Hormone Replacement Therapy (HRT) is an effective treatment for menopausal symptoms. For many years, clinicians used systemic HRT to treat women in menopause, believing that HRT could benefit cardiovascular health, prevent osteoporosis, and help women live longer and healthier lives. In 2002, however, the Womens Health Initiative (WHI) changed this practice. The trial was stopped early because the results showed that the risks of hormone replacement with estrogen and progesterone in women with a uterus outweighed the potential health benefits. Subsequent research has further clarified the risks associated with HRT, as critics felt that the results of the WHI trial could not be generalized because the participants were older (primarily 60s and 70s) and used only oral preparations of estrogen and progesterone.

The following information summarizes the benefits and risks for women using HRT for menopausal symptoms. Ultimately, HRT is an individual decision that must be made by a patient, considering her specific situation and health history, in consultation with her provider.

Benefits of Hormone Replacement Therapy

Hormone replacement therapy is the most effective treatment for the vasomotor and vaginal symptoms associated with menopause.[1] Research shows that estrogen-only therapy decreases coronary heart disease and reduces risk of breast cancer in women younger than 60 years when started within 10 years of menopause onset. Both estrogen-only and estrogen plus progesterone therapy decrease the risk of hip fracture.[2][3]

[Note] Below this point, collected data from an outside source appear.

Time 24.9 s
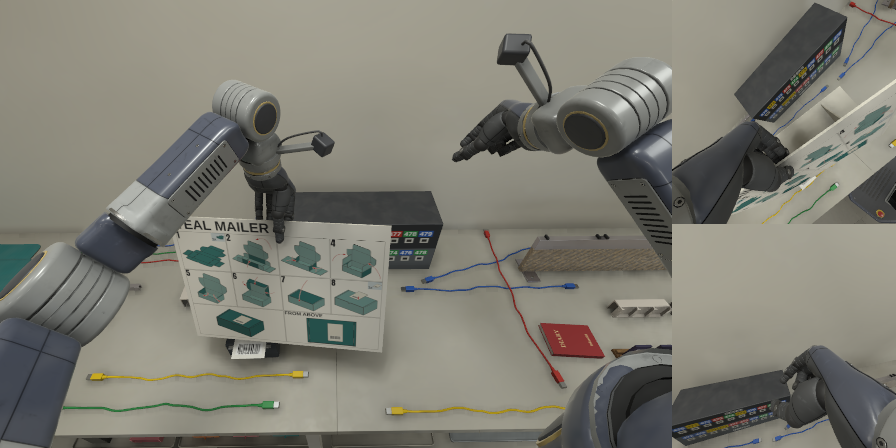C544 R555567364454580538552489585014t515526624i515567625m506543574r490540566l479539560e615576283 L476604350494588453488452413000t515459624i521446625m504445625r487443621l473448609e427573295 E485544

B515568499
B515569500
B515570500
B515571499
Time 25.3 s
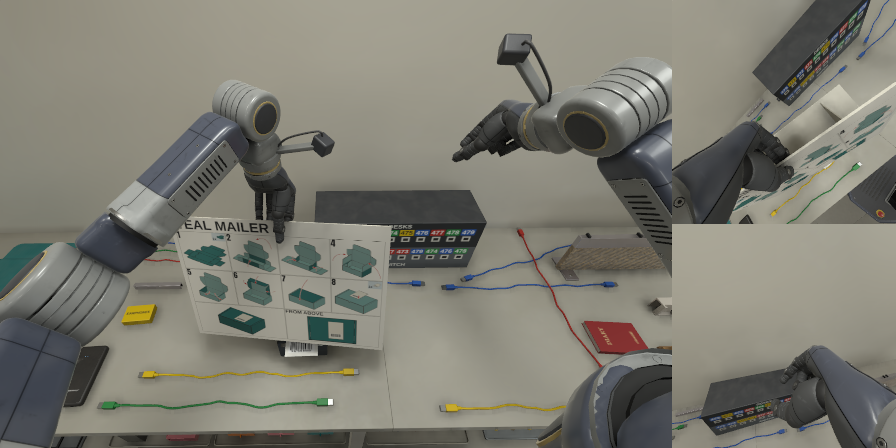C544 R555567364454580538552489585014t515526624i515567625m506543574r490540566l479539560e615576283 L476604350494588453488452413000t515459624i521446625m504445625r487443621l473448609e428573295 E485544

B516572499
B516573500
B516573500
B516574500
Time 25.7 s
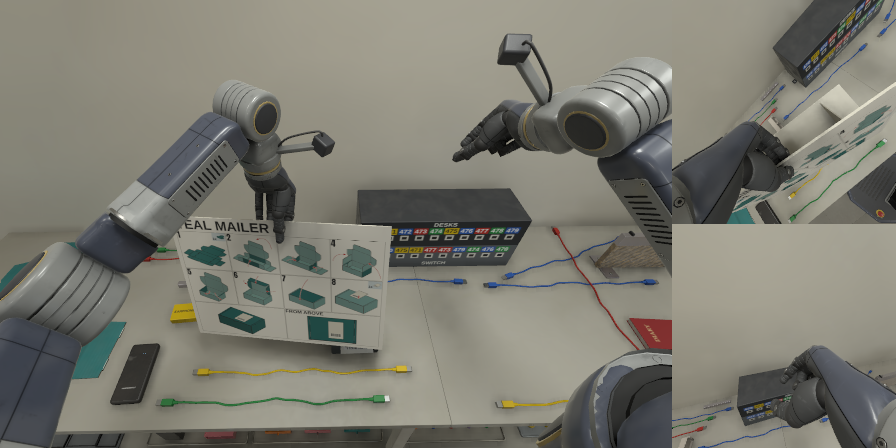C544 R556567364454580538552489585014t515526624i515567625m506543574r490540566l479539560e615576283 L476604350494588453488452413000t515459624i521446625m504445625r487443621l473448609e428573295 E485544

Risks of Hormone Replacement Therapy

The risks of HRT vary with the type, dose, route of administration, duration of use, and age of initiation. Results from the WHI, with treatment consisting of oral estrogen and medroxyprogesterone acetate, demonstrated an increased risk of invasive breast cancer and cardiovascular events including heart attacks, cerebrovascular events, and blood clots.[4]. Further analysis and research has shown that oral HRT (both estrogen-only and combined estrogen and progesterone) increases the risk of thromboembolic events, with risk of stroke increasing with age and with initiation of therapy >10 years from onset of menopause. Estrogen plus progesterone therapy is associated with a small increased risk of breast cancer, which is greater with use of synthetic progestins (ie, medroxyprogesterone acetate). HRT is also associated with an increased risk of gallbladder disease, although overall risk is low.[2][5][6]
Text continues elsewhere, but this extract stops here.